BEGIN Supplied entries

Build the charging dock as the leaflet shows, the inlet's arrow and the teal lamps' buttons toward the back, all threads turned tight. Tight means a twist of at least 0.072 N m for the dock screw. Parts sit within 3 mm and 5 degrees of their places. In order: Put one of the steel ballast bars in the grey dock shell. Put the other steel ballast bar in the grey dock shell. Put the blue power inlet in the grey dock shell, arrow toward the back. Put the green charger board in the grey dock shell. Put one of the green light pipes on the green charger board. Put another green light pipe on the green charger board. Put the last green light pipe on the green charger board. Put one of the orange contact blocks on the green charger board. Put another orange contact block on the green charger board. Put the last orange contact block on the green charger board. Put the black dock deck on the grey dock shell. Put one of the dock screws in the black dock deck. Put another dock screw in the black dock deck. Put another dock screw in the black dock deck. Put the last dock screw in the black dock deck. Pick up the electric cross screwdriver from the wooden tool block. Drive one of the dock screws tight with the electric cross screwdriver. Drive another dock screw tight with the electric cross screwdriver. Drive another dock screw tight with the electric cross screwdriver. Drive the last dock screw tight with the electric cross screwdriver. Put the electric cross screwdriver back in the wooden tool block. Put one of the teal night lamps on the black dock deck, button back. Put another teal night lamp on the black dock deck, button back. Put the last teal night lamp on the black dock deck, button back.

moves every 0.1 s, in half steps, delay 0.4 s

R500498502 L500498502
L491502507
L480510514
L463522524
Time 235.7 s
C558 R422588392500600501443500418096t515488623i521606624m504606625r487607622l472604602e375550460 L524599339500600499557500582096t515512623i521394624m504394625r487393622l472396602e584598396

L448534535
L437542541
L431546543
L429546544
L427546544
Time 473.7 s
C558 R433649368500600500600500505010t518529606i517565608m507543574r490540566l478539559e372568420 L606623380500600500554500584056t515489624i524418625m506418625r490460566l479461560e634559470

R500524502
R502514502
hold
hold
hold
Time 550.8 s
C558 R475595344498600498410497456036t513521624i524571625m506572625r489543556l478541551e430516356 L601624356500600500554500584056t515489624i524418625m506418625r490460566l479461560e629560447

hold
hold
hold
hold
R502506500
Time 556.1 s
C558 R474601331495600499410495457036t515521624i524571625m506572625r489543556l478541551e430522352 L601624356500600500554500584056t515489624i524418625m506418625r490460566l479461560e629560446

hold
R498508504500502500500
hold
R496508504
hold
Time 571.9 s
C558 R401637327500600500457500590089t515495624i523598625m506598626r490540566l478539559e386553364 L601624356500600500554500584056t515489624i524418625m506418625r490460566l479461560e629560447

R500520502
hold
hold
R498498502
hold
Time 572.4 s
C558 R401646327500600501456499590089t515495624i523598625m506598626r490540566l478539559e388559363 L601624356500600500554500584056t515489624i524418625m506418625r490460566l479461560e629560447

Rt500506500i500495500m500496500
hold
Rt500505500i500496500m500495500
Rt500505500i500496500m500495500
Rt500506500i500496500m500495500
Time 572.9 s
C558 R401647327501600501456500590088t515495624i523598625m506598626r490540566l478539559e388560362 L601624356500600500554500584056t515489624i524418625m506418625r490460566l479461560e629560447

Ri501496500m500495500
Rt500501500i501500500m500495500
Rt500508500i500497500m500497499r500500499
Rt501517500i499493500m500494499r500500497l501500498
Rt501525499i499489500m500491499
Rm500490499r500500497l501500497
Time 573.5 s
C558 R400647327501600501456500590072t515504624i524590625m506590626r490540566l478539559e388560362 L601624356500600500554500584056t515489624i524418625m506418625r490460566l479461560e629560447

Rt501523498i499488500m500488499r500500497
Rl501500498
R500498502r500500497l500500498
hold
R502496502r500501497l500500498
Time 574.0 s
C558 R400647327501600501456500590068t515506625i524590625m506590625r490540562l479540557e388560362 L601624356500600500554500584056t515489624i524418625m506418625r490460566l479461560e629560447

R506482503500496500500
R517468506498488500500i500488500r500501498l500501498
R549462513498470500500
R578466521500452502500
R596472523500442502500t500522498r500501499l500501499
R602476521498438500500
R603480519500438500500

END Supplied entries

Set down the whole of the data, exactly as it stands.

Build the charging dock as the leaflet shows, the inlet's arrow and the teal lamps' buttons toward the back, all threads turned tight. Tight means a twist of at least 0.072 N m for the dock screw. Parts sit within 3 mm and 5 degrees of their places. In order: Put one of the steel ballast bars in the grey dock shell. Put the other steel ballast bar in the grey dock shell. Put the blue power inlet in the grey dock shell, arrow toward the back. Put the green charger board in the grey dock shell. Put one of the green light pipes on the green charger board. Put another green light pipe on the green charger board. Put the last green light pipe on the green charger board. Put one of the orange contact blocks on the green charger board. Put another orange contact block on the green charger board. Put the last orange contact block on the green charger board. Put the black dock deck on the grey dock shell. Put one of the dock screws in the black dock deck. Put another dock screw in the black dock deck. Put another dock screw in the black dock deck. Put the last dock screw in the black dock deck. Pick up the electric cross screwdriver from the wooden tool block. Drive one of the dock screws tight with the electric cross screwdriver. Drive another dock screw tight with the electric cross screwdriver. Drive another dock screw tight with the electric cross screwdriver. Drive the last dock screw tight with the electric cross screwdriver. Put the electric cross screwdriver back in the wooden tool block. Put one of the teal night lamps on the black dock deck, button back. Put another teal night lamp on the black dock deck, button back. Put the last teal night lamp on the black dock deck, button back.

moves every 0.1 s, in half steps, delay 0.4 s

R500498502 L500498502
L491502507
L480510514
L463522524
Time 235.7 s
C558 R422588392500600501443500418096t515488623i521606624m504606625r487607622l472604602e375550460 L524599339500600499557500582096t515512623i521394624m504394625r487393622l472396602e584598396

L448534535
L437542541
L431546543
L429546544
L427546544
Time 473.7 s
C558 R433649368500600500600500505010t518529606i517565608m507543574r490540566l478539559e372568420 L606623380500600500554500584056t515489624i524418625m506418625r490460566l479461560e634559470

R500524502
R502514502
hold
hold
hold
Time 550.8 s
C558 R475595344498600498410497456036t513521624i524571625m506572625r489543556l478541551e430516356 L601624356500600500554500584056t515489624i524418625m506418625r490460566l479461560e629560447

hold
hold
hold
hold
R502506500
Time 556.1 s
C558 R474601331495600499410495457036t515521624i524571625m506572625r489543556l478541551e430522352 L601624356500600500554500584056t515489624i524418625m506418625r490460566l479461560e629560446

hold
R498508504500502500500
hold
R496508504
hold
Time 571.9 s
C558 R401637327500600500457500590089t515495624i523598625m506598626r490540566l478539559e386553364 L601624356500600500554500584056t515489624i524418625m506418625r490460566l479461560e629560447

R500520502
hold
hold
R498498502
hold
Time 572.4 s
C558 R401646327500600501456499590089t515495624i523598625m506598626r490540566l478539559e388559363 L601624356500600500554500584056t515489624i524418625m506418625r490460566l479461560e629560447

Rt500506500i500495500m500496500
hold
Rt500505500i500496500m500495500
Rt500505500i500496500m500495500
Rt500506500i500496500m500495500
Time 572.9 s
C558 R401647327501600501456500590088t515495624i523598625m506598626r490540566l478539559e388560362 L601624356500600500554500584056t515489624i524418625m506418625r490460566l479461560e629560447

Ri501496500m500495500
Rt500501500i501500500m500495500
Rt500508500i500497500m500497499r500500499
Rt501517500i499493500m500494499r500500497l501500498
Rt501525499i499489500m500491499
Rm500490499r500500497l501500497
Time 573.5 s
C558 R400647327501600501456500590072t515504624i524590625m506590626r490540566l478539559e388560362 L601624356500600500554500584056t515489624i524418625m506418625r490460566l479461560e629560447

Rt501523498i499488500m500488499r500500497
Rl501500498
R500498502r500500497l500500498
hold
R502496502r500501497l500500498
Time 574.0 s
C558 R400647327501600501456500590068t515506625i524590625m506590625r490540562l479540557e388560362 L601624356500600500554500584056t515489624i524418625m506418625r490460566l479461560e629560447

R506482503500496500500
R517468506498488500500i500488500r500501498l500501498
R549462513498470500500
R578466521500452502500
R596472523500442502500t500522498r500501499l500501499
R602476521498438500500
R603480519500438500500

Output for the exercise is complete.